Berlokasi di Grey Art Gallery kawasan Braga, pameran ini berlangsung hingga 10 September 2026 dan menghadirkan pengalaman yang mengajak pengunjung melihat PERSIB dari sudut pandang yang lebih luas. Tak hanya sebagai klub sepak bola, tetapi juga sebagai bagian dari identitas budaya yang tumbuh bersama masyarakat Kota Bandung.
Momentum penyelenggaraan Cultura PERSIB terasa semakin istimewa karena hadir setelah keberhasilan Maung Bandung menorehkan prestasi bersejarah dengan meraih gelar juara Liga 1 pada musim 2023/2024, 2024/2025, dan 2025/2026. Raihan three-peat tersebut menjadi tonggak penting dalam sejarah kompetisi sepak bola nasional era Liga 1.

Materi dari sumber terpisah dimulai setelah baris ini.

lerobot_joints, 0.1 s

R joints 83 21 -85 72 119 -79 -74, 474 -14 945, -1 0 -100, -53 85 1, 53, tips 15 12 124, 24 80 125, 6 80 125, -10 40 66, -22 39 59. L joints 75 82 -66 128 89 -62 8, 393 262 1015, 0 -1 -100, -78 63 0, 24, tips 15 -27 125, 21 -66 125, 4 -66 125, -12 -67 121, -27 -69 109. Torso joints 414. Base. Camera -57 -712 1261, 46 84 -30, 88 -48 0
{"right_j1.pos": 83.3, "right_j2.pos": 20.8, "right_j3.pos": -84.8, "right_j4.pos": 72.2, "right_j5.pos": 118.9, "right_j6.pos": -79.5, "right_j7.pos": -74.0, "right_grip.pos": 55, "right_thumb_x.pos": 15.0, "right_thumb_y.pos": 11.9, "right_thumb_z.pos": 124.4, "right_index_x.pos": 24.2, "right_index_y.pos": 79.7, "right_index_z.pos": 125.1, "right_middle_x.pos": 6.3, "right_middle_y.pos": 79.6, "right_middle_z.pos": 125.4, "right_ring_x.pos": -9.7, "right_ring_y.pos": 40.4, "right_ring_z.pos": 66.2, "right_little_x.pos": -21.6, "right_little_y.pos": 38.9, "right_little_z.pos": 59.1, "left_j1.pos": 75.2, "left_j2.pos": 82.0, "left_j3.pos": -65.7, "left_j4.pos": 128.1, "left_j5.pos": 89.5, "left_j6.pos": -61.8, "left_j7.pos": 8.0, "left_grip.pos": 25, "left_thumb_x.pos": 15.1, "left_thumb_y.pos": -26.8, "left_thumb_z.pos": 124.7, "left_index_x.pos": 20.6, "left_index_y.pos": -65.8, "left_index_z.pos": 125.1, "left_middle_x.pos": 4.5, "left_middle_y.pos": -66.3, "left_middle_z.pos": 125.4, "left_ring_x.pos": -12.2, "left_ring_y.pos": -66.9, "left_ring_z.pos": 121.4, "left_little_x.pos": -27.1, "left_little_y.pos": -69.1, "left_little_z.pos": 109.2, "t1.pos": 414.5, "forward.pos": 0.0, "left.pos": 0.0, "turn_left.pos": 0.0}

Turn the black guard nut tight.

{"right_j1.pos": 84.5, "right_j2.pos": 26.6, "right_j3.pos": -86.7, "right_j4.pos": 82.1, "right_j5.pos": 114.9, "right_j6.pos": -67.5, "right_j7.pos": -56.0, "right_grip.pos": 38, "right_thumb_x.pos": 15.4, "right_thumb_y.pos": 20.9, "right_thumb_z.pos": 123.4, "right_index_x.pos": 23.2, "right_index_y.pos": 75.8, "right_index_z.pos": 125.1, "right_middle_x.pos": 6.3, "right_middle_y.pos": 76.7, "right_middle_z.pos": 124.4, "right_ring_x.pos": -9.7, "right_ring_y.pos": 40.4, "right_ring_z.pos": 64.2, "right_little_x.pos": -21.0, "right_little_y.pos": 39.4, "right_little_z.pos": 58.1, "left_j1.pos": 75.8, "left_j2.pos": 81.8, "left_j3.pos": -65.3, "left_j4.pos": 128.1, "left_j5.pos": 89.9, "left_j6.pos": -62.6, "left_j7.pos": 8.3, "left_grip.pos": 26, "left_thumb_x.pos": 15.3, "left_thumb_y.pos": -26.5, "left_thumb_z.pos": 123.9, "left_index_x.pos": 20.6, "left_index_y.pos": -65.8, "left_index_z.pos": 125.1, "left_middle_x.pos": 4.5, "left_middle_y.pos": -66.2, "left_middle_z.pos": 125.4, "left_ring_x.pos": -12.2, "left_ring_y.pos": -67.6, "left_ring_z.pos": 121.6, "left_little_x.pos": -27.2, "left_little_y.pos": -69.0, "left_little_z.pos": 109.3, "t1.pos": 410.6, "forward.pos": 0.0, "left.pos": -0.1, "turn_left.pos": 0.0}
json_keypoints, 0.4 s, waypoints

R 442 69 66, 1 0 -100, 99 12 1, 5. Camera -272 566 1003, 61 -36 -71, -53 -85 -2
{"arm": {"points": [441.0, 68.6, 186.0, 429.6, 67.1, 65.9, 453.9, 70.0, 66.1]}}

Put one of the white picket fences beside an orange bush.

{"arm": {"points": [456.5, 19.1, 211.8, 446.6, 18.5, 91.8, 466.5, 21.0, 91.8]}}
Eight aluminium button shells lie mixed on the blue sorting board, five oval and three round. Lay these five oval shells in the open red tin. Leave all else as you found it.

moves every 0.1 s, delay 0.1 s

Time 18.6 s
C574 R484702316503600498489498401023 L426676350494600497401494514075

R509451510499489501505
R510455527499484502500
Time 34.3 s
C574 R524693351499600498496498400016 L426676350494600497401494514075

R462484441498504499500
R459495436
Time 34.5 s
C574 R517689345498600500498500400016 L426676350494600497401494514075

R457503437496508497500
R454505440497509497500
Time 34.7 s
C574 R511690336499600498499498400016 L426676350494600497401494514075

Melalui pameran ini, publik diajak menelusuri berbagai cerita yang membentuk perjalanan PERSIB selama lebih dari sembilan dekade. Sebanyak 95 karya dan objek dipamerkan, mulai dari karya seni rupa, instalasi visual, mural, arsip sejarah, memorabilia, jersey bersejarah, hingga berbagai ruang tematik yang merekam hubungan erat antara klub, Bobotoh, dan Kota Bandung.
Deputy CEO PT PERSIB Bandung Bermartabat, Adhitia Putra Herawan, mengatakan bahwa Cultura PERSIB merupakan bentuk penghormatan terhadap perjalanan panjang yang telah dilalui klub bersama para pendukungnya.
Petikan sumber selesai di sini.